Activation and Immunofluorescence of Autophagy and ERS In Vitro
For the assessment of autophagy in AMs, p‐BABE‐puro‐mchermy‐EGFP‐tagged LC3B expression was employed as a reliable indicator. AMs were cultured in a 24‐well plate for a minimum of 2 h. Control vector p‐BABE‐puro‐mchermy‐EGFP‐blank vector (140‐101, cat#CBA‐401) and p‐BABE‐puro‐mchermy‐EGFP‐LC3B expression vector (140102, cat#CBA‐401, Cell Biolabs, Shanghai, China) were introduced into the cells using jetPRIME@ transfection reagent (Ref#114‐01, Polyplus, Beijing, China) and cultured for an additional 24 h. Subsequently, AMs were treated with 0.2 µM ONX‐0914 and co‐cultured with the plasmids for 24 h. After treatment, AMs were fixed with 4% paraformaldehyde (PFA, P0099, Beyotime, Shanghai, China) for 30 min at room temperature (RT), followed by three gentle washes with PBS. The cells were permeabilized with 0.3% Triton X‐100 in PBS for 30 min at RT and then incubated with 1% bovine serum albumin (BSA, #A1933, Sigma‐Aldrich) for 1 h at RT. Subsequently, the samples were co‐stained with DAPI for 10 min and mounted using anti‐fade mounting medium (P0126, Beyotime, Shanghai, China).
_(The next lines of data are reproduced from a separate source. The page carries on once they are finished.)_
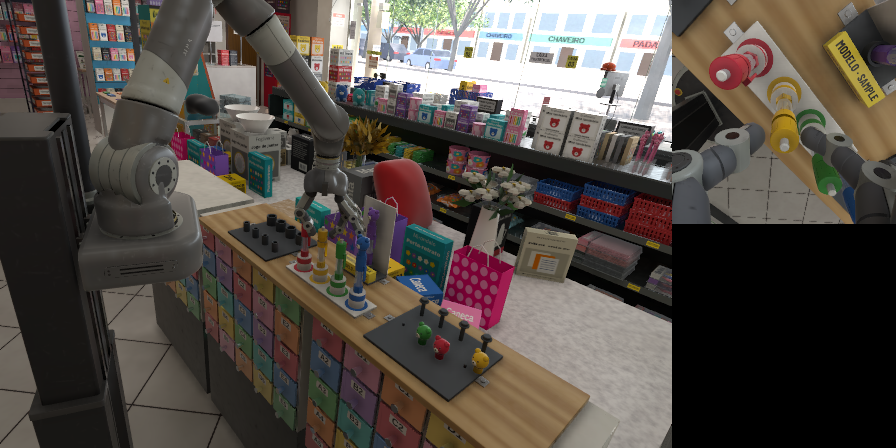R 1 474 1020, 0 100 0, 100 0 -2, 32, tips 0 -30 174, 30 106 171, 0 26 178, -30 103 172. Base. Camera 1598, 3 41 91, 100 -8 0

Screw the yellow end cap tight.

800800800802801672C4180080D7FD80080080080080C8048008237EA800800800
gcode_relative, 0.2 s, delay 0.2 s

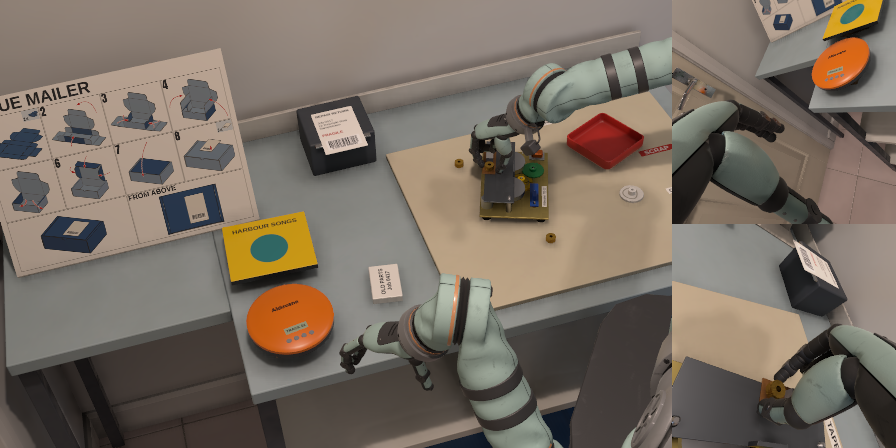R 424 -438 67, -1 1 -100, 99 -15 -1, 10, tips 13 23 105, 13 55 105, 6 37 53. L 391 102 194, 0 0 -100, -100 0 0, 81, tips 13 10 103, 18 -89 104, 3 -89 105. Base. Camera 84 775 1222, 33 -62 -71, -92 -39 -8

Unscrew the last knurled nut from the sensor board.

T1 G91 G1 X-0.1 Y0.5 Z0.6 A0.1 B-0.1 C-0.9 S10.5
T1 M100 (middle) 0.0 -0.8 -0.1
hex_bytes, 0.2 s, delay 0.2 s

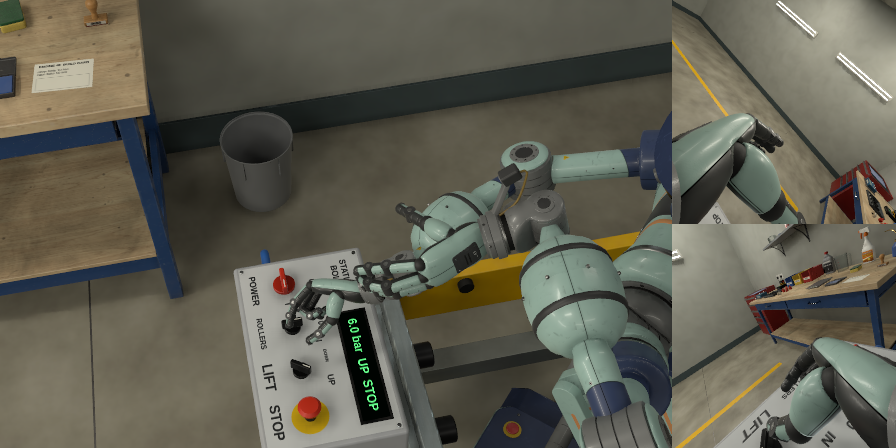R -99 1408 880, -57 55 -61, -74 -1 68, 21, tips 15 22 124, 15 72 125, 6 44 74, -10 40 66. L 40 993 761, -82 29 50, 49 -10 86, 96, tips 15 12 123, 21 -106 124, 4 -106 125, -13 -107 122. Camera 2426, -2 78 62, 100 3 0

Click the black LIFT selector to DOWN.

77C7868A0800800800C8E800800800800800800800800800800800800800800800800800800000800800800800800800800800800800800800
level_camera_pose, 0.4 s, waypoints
Confocal images were acquired using a confocal laser microscopy system (Leica TCS SP8 X, Leica, Germany).
Besides, the same approach to induced autophagy in PMs was applied. After that, PMs were fixed with 4% paraformaldehyde (PFA, P0099, Beyotime, Shanghai, China) for 30 min at room temperature (RT), followed by three gentle washes with PBS. The cells were permeabilized with 0.3% Triton X‐100 in PBS for 30 min at RT and then incubated with 1% bovine serum albumin (BSA, #A1933, Sigma‐Aldrich) for 1 h at RT. Subsequently, PMs were then incubated overnight at 4 °C with anti‐rabbit LC3B (1:200) (Table 2). The following day, the samples were co‐stained with DAPI for 10 min and mounted using anti‐fade mounting medium (P0126, Beyotime, Shanghai, China). Confocal images were acquired using a confocal laser microscopy system (Leica TCS SP8 X, Leica, Germany).
Table 2.
Antibodies and reagents list of Western blotting and FACS.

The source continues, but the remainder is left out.